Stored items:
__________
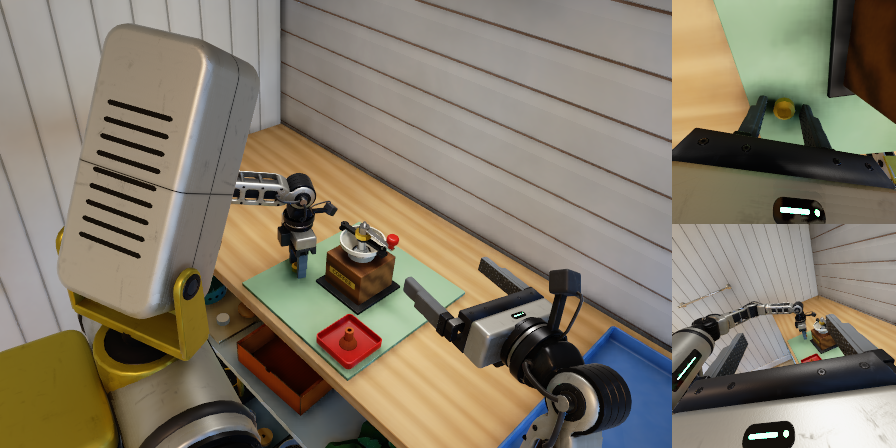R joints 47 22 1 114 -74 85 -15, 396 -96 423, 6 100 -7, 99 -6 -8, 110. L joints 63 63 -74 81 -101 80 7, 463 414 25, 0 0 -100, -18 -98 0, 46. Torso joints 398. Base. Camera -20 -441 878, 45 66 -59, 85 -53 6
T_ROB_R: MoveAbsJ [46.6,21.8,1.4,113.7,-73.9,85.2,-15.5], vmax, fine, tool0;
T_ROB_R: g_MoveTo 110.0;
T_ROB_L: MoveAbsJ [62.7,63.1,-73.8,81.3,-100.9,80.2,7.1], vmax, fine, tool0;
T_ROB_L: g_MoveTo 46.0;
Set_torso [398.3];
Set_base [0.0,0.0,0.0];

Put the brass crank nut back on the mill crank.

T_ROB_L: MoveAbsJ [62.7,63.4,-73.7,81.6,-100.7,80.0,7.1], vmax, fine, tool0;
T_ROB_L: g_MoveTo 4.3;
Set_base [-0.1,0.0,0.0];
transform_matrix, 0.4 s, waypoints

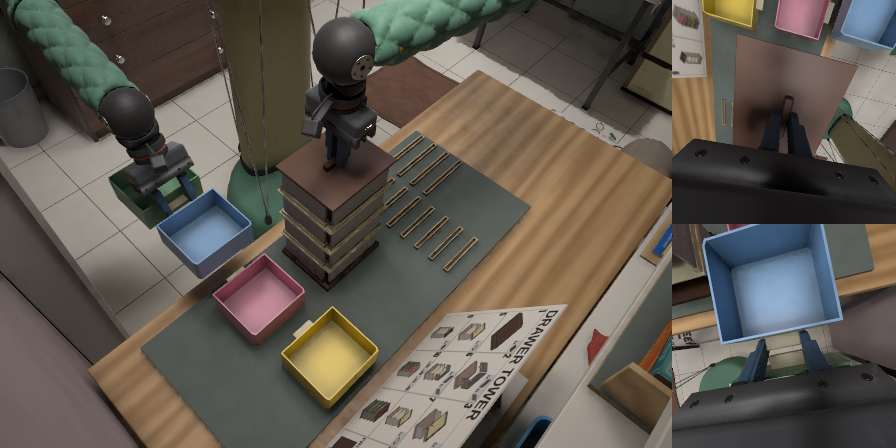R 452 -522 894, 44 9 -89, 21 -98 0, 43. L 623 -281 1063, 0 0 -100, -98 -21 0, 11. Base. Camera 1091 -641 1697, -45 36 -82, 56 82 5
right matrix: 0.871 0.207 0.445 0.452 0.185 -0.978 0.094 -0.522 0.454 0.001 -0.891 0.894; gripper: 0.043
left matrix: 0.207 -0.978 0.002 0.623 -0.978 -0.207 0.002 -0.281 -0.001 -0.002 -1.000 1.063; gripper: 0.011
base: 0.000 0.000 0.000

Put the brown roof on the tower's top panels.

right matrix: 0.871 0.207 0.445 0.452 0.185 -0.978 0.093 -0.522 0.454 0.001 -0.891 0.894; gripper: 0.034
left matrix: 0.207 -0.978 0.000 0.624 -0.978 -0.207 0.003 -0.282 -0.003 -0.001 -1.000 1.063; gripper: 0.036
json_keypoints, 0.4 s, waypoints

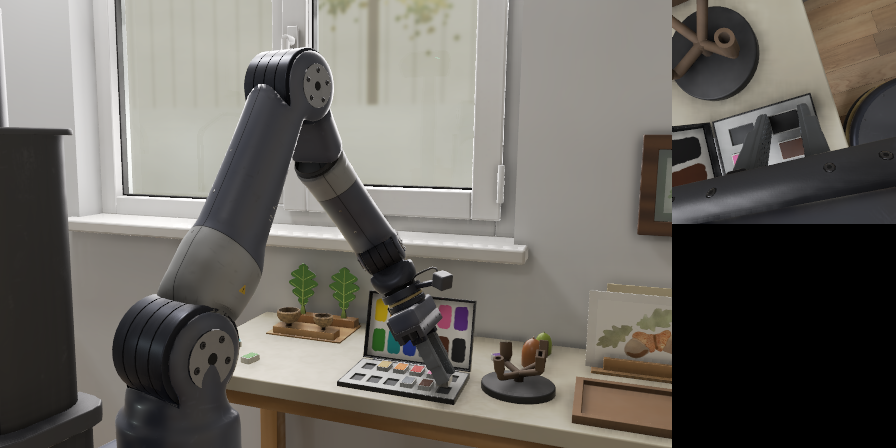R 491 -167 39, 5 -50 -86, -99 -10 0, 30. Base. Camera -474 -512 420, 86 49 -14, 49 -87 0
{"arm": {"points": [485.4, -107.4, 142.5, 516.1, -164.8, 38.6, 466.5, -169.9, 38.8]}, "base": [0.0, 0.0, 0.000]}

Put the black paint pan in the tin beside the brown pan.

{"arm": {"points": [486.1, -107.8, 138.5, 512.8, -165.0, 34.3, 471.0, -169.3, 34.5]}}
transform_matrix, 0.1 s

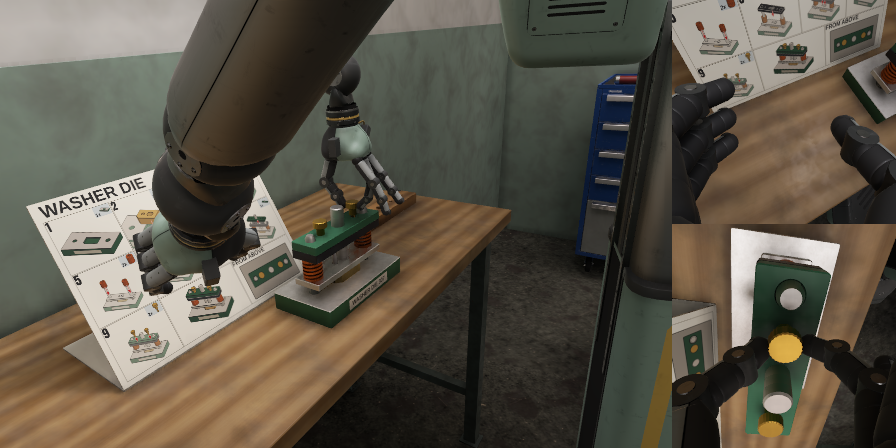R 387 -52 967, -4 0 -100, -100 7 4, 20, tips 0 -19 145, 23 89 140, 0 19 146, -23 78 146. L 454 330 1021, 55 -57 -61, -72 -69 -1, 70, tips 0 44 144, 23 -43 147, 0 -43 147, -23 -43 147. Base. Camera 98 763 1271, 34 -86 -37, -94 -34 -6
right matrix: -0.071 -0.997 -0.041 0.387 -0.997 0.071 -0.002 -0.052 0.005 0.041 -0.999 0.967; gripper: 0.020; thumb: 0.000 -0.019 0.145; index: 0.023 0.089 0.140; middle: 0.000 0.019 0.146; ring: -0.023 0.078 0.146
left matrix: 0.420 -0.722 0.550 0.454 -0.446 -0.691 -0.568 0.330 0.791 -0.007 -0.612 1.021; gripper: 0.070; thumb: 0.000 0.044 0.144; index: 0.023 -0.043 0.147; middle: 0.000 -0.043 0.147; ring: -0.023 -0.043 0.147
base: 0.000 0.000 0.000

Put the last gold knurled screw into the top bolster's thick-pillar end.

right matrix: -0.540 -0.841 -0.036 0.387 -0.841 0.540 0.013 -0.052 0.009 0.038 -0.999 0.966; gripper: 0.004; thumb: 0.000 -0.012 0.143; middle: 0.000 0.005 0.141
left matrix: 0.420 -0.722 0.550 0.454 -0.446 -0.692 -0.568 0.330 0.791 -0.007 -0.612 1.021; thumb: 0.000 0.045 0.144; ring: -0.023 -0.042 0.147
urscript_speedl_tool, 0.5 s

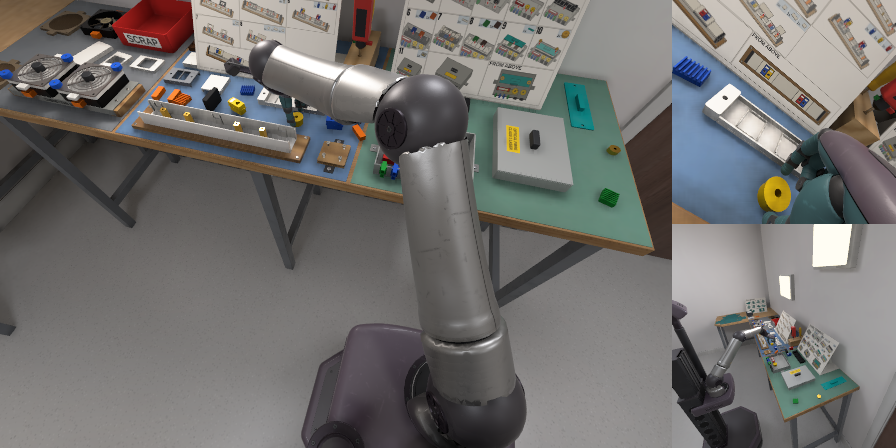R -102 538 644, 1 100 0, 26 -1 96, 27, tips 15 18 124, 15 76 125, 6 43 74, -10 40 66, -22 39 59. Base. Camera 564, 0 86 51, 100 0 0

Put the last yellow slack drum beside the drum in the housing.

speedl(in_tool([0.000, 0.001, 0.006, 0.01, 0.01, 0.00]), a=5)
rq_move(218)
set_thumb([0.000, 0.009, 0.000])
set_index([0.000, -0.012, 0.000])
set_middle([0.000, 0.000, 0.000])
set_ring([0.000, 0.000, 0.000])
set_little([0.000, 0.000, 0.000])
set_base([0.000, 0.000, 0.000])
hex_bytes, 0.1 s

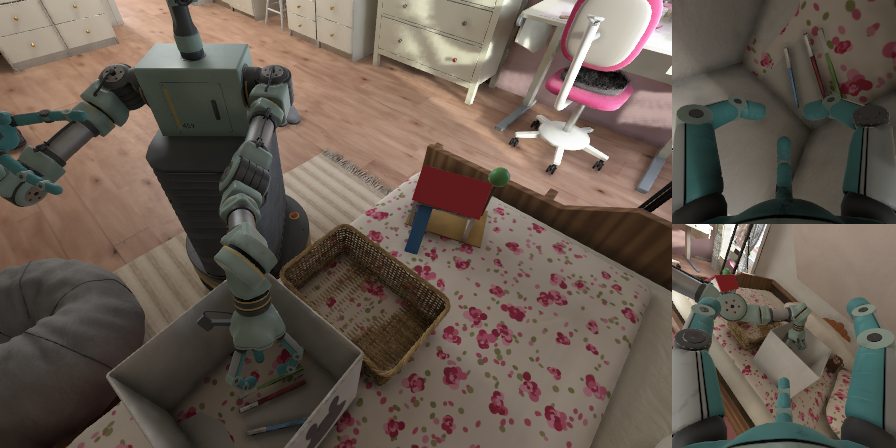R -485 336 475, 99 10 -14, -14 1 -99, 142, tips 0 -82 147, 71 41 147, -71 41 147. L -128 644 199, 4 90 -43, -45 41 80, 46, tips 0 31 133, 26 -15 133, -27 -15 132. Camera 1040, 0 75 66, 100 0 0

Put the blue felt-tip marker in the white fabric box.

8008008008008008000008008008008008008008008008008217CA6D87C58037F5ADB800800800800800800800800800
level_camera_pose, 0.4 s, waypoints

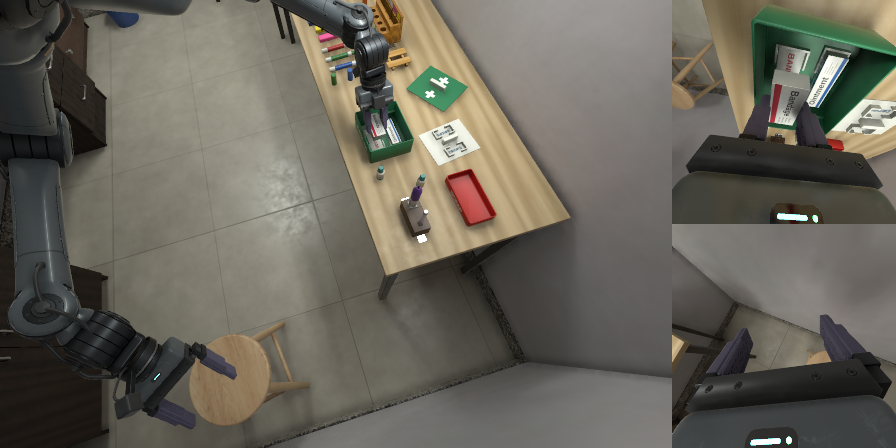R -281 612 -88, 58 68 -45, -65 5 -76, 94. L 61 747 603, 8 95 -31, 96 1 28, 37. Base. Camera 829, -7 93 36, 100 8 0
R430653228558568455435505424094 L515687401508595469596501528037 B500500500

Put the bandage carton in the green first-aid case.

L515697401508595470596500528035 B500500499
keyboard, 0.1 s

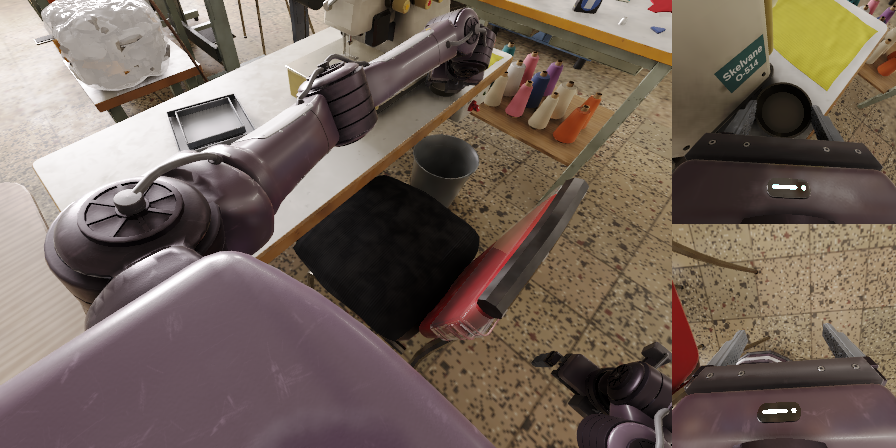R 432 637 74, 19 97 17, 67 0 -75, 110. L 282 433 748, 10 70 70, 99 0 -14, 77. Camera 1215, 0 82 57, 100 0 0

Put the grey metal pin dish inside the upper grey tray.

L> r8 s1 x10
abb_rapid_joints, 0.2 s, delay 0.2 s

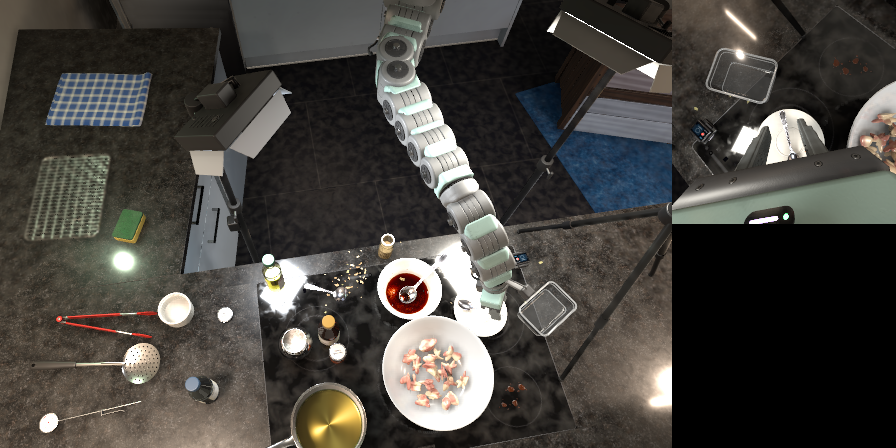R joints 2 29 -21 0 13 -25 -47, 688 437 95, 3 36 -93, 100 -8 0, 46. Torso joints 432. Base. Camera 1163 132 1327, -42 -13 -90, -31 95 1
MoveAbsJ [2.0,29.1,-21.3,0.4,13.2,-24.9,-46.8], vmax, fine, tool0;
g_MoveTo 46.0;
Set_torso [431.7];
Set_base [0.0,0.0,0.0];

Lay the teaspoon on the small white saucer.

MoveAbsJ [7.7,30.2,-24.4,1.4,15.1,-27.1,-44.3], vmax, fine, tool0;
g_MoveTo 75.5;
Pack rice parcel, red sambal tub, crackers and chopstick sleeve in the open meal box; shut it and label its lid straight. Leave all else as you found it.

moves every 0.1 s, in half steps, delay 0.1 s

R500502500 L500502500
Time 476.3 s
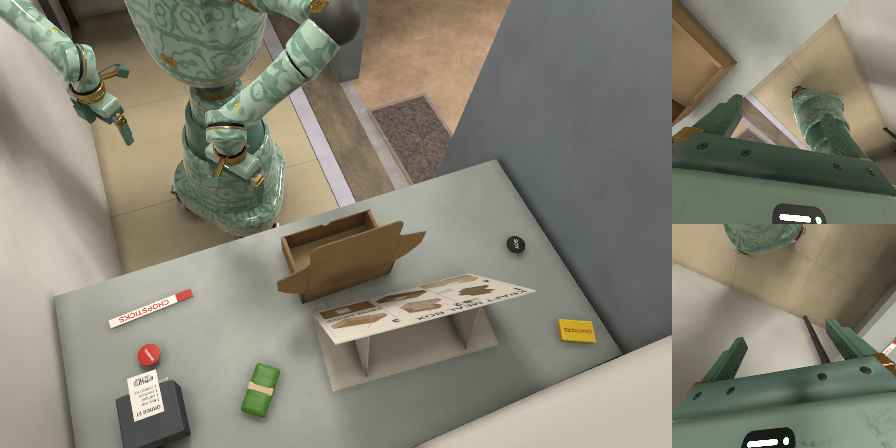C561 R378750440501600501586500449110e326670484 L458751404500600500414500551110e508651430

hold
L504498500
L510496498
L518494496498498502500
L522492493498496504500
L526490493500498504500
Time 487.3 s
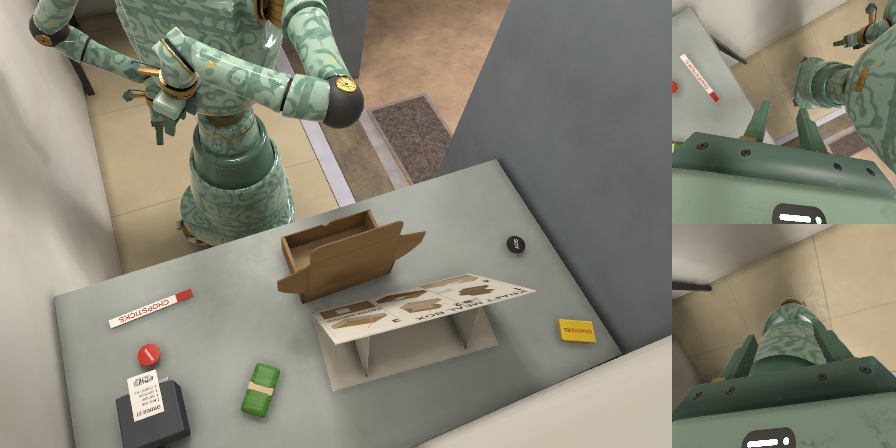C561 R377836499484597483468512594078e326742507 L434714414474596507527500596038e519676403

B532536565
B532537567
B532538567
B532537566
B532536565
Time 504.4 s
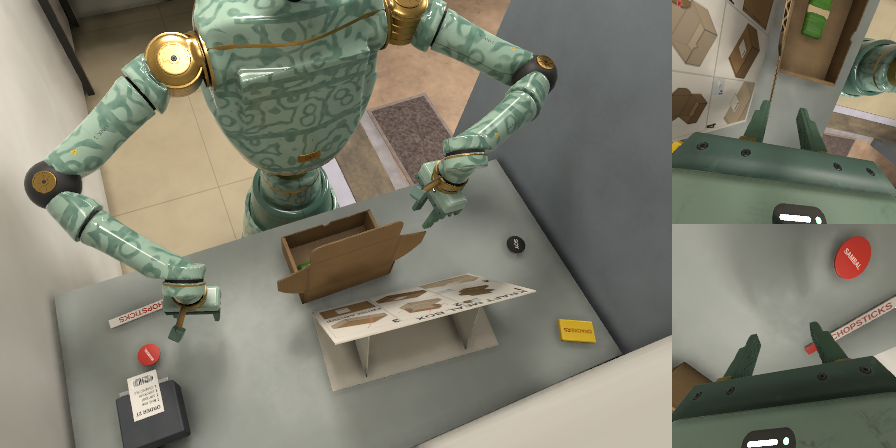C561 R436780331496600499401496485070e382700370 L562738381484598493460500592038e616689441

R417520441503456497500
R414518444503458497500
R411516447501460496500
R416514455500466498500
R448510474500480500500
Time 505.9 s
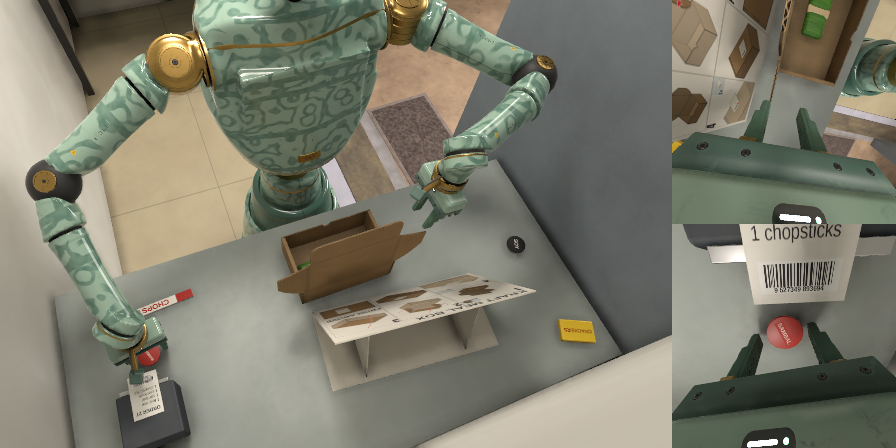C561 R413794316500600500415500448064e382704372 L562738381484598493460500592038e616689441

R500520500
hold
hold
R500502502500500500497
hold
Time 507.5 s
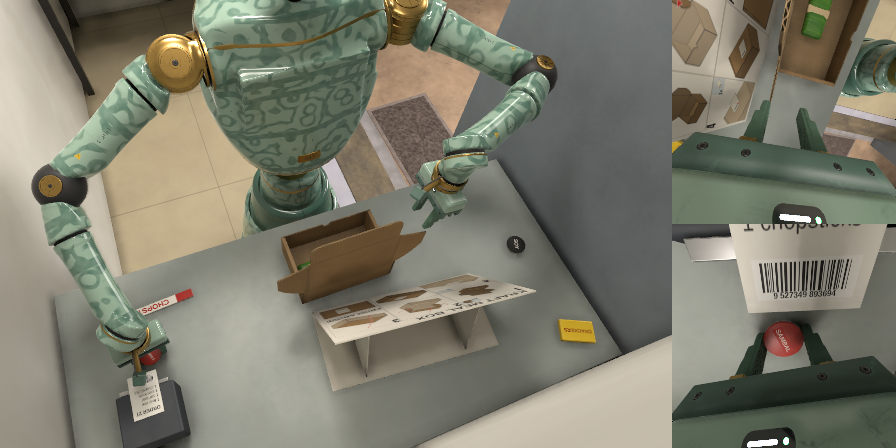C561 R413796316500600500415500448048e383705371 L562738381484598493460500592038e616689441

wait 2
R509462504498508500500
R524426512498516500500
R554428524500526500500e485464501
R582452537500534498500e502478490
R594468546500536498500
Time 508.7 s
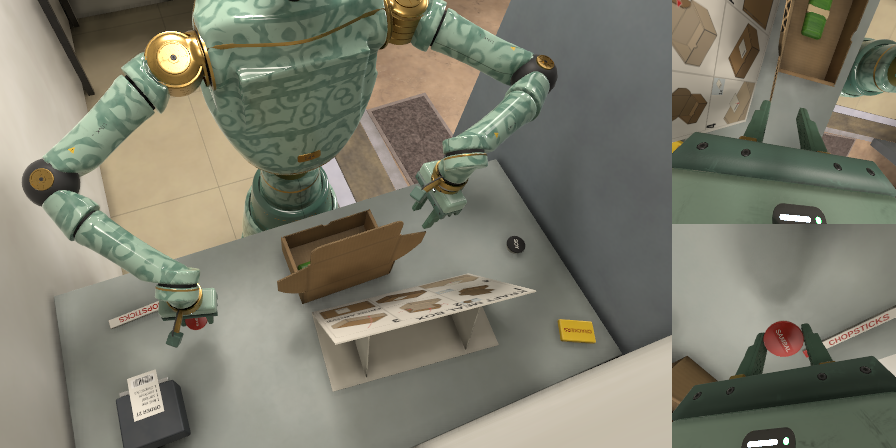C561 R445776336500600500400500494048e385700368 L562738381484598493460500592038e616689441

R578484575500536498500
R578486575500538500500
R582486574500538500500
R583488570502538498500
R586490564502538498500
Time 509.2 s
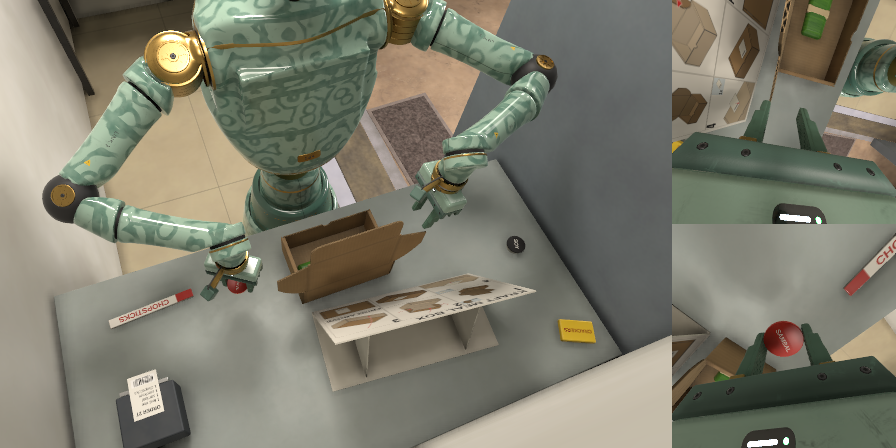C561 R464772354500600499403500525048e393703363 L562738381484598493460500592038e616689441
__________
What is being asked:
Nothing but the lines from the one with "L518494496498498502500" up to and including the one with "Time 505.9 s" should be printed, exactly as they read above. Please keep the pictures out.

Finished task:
L518494496498498502500
L522492493498496504500
L526490493500498504500
Time 487.3 s
C561 R377836499484597483468512594078e326742507 L434714414474596507527500596038e519676403

B532536565
B532537567
B532538567
B532537566
B532536565
Time 504.4 s
C561 R436780331496600499401496485070e382700370 L562738381484598493460500592038e616689441

R417520441503456497500
R414518444503458497500
R411516447501460496500
R416514455500466498500
R448510474500480500500
Time 505.9 s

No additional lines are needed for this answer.